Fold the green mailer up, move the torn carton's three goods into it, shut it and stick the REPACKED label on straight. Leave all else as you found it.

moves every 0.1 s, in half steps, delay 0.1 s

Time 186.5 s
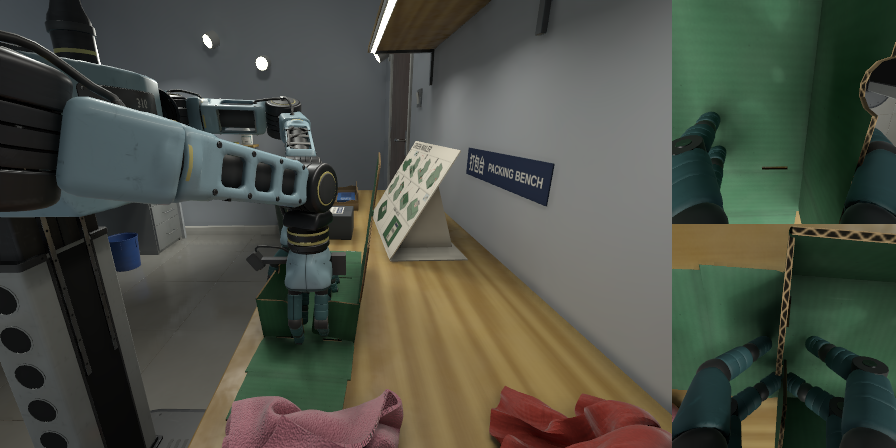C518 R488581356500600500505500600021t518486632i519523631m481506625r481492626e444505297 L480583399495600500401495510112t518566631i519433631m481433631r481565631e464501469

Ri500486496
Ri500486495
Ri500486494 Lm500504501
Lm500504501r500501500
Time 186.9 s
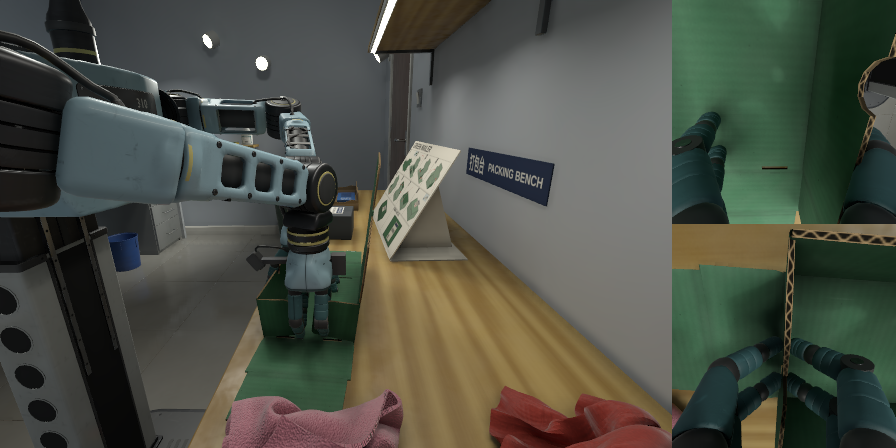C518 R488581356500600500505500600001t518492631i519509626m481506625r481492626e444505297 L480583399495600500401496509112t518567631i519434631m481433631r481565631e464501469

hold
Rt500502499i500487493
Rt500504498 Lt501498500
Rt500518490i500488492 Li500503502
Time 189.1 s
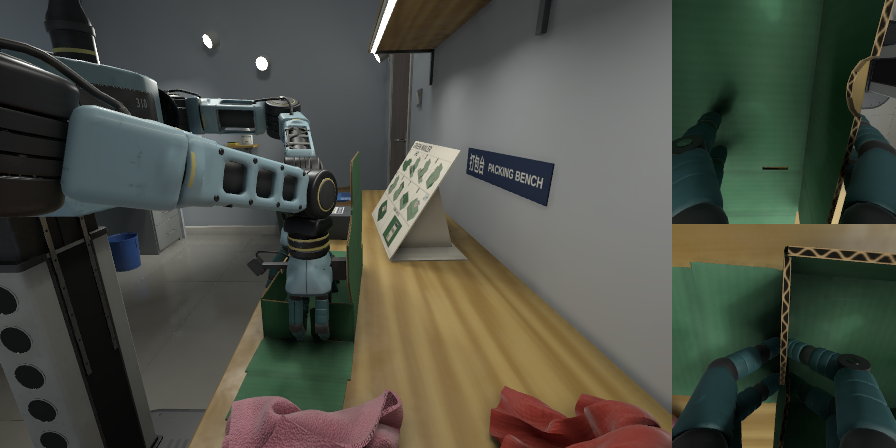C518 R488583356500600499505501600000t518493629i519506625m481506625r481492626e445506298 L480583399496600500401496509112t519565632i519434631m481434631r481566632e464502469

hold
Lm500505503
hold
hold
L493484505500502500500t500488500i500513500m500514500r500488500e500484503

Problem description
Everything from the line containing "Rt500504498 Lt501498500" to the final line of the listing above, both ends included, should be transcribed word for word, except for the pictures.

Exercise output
Rt500504498 Lt501498500
Rt500518490i500488492 Li500503502
Time 189.1 s
C518 R488583356500600499505501600000t518493629i519506625m481506625r481492626e445506298 L480583399496600500401496509112t519565632i519434631m481434631r481566632e464502469

hold
Lm500505503
hold
hold
L493484505500502500500t500488500i500513500m500514500r500488500e500484503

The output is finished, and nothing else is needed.